Segundo João Traven, diretor da Spiridon, empresa responsável pela organização, a expectativa é receber 1.500 crianças no evento, realizado uma semana antes da categoria principal.

“A São Sebastiãozinho surgiu da necessidade de promover a modalidade entre o público infantil, já que, quando começamos, esse tipo de iniciativa não era tão comum aqui no estado”, avalia Traven.

O diretor também ressalta a importância de se trabalhar com os pequenos, já que, muitas vezes, eles estimulam o resto da família a também praticar atividades físicas.
“A maioria das crianças que participa é filho ou sobrinho de quem já corre na São Sebastião, mas têm casos em que acontece o inverso. Os familiares trazem os pequenos e são convidados a fazer parte da corrida”, enfatiza.

Para correr certo

1- O primeiro conselho dos especialistas é que os responsáveis estejam por perto e que local escolhido para o treinamento dos pequenos seja plano e iluminado.

2- É essencial que as crianças usem protetor solar, sem esquecer das orelhas, da nuca e dos lábios.

3- Tenha sempre garrafas de água ou suco por perto das crianças para garantir a hidratação.

4- É importante que os miniatletas se alimentem bem antes e depois de qualquer atividade física. Se o peso for um dos problemas, a orientação nutricional é indicada.
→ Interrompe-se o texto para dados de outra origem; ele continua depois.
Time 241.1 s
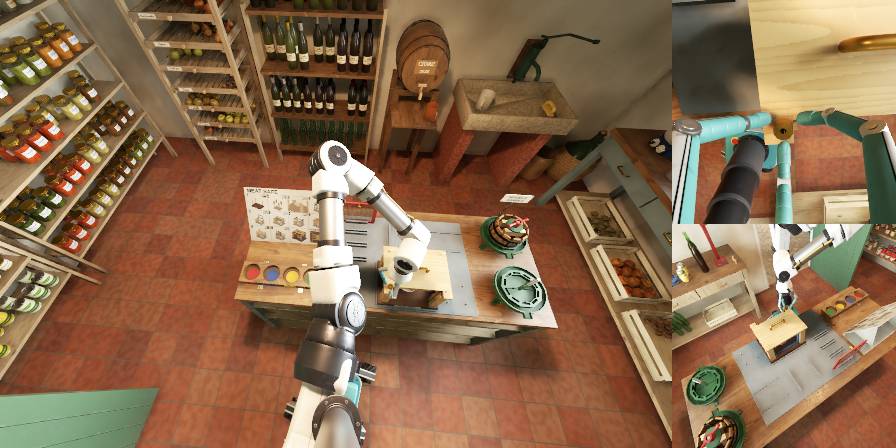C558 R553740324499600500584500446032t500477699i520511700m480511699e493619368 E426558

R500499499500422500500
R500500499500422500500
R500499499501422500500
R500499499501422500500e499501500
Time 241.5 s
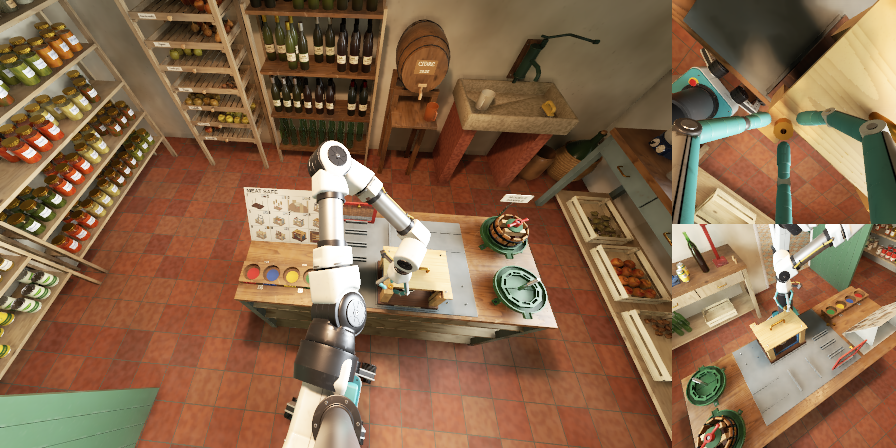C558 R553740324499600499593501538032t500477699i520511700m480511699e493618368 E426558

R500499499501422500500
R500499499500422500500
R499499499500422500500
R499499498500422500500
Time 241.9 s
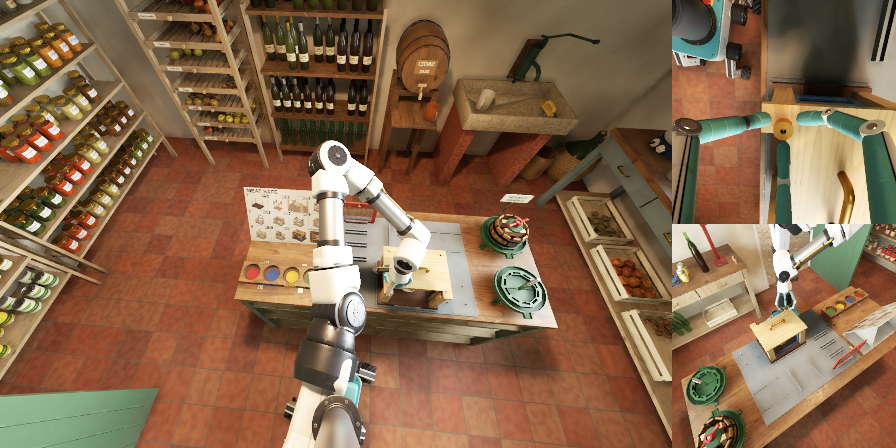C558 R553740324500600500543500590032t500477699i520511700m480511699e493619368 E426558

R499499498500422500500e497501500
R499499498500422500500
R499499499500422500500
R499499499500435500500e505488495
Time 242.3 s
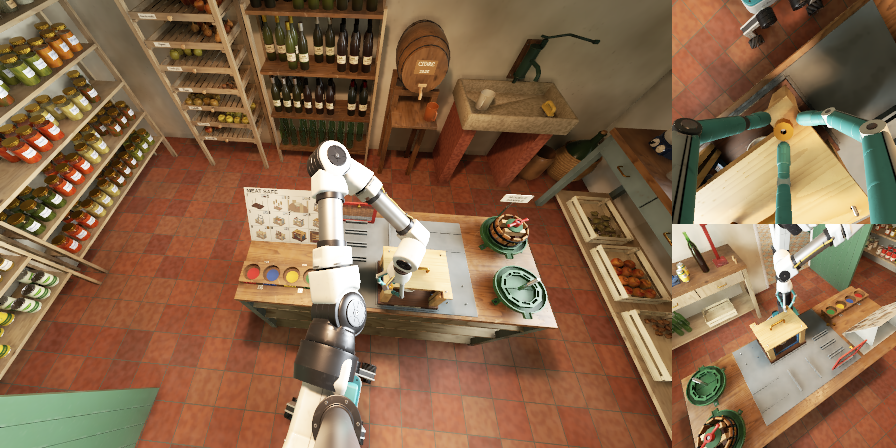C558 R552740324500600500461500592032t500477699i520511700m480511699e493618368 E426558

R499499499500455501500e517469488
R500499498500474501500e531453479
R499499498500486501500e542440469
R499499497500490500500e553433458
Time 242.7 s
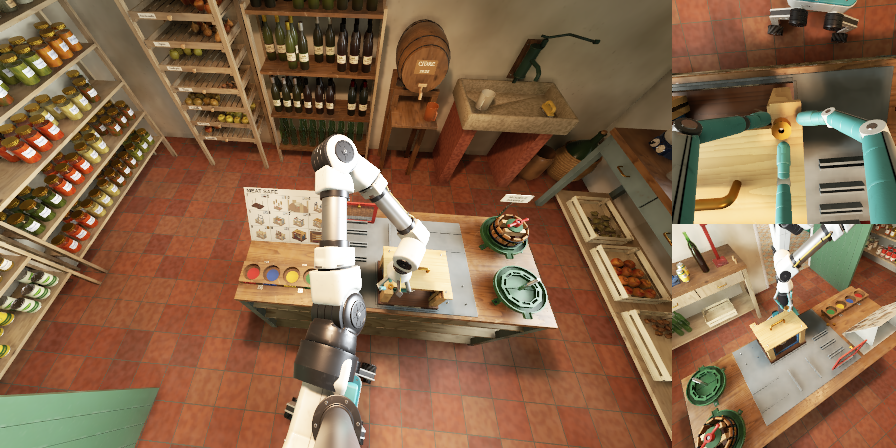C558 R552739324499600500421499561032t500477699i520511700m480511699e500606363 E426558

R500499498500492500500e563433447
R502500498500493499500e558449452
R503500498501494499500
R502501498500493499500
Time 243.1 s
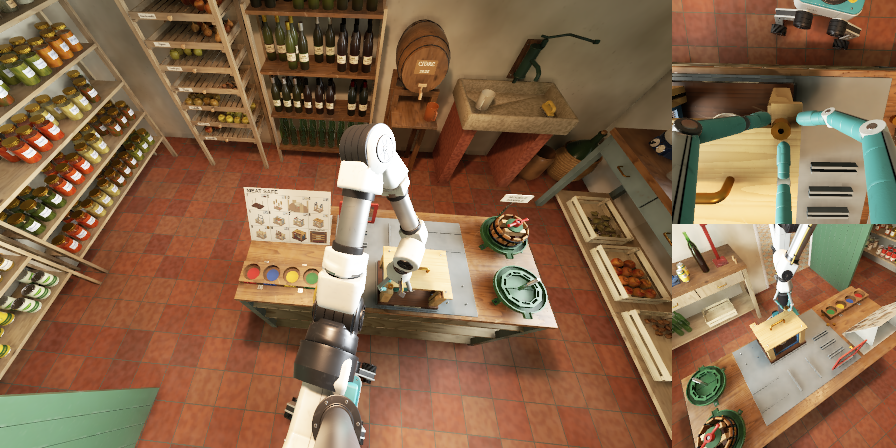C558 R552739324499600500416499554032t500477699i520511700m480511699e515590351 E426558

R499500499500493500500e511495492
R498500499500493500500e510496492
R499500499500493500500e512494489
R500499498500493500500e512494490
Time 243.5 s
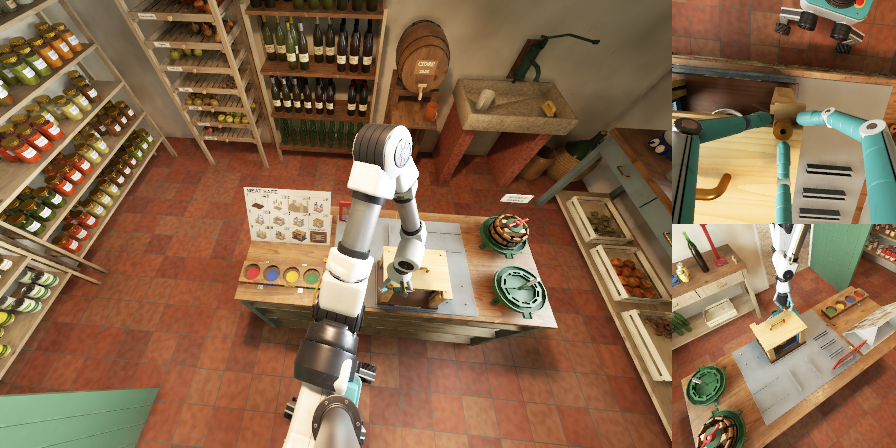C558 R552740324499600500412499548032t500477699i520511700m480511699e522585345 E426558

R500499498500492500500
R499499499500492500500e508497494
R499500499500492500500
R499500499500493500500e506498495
5- No caso de a corrida ser incorporada à rotina, o ideal é a utilização de um tênis adequado à postura e à forma de pisar, que podem ser avaliadas por um ortopedista ou médico do esporte.

A palavra do médico

O ortopedista especializado em medicina do esporte e cirurgia de joelho, Rodrigo Góes, afirma que a corrida, assim como toda atividade, é benéfica para a saúde da criança. Quando realizada corretamente, a prática é eficiente para melhorar a coordenação dos movimentos, combater a obesidade, diminuir o risco de diabetes e os sintomas da asma, além de acelerar o crescimento.

Apesar das vantagens, Goés não a recomenda como prática esportiva regular antes dos 8 anos. De acordo com ele, é nesta fase que o joelho completa o desenvolvimento e que a criança define padrão próprio de marcha. No esqueleto imaturo, as placas fisárias – ou placas de crescimento – podem ser lesionadas por cargas excessivas repetidas.

Ele sugere ainda que a introdução de treinos regulares e em nível de competição só comecem após a fase da maturação sexual, que ocorre dos 9 aos 14 anos. Antes desse período, a estrutura óssea e muscular ainda está em formação.

“A Federação Internacional de Atletismo recomenda que antes dos 14 anos a frequência de treino não ultrapasse três vezes por semana”, acrescenta.

Para Goés, integrante do Comitê Olímpico Brasileiro em Londres, sintomas como dor durante o exercício ou em repouso, falta de ar, dor de cabeça, durante ou após a corrida, e tonteira são alguns dos sintomas que devem despertar a atenção dos pais para o início de uma possível lesão ou doença decorrente de excessos.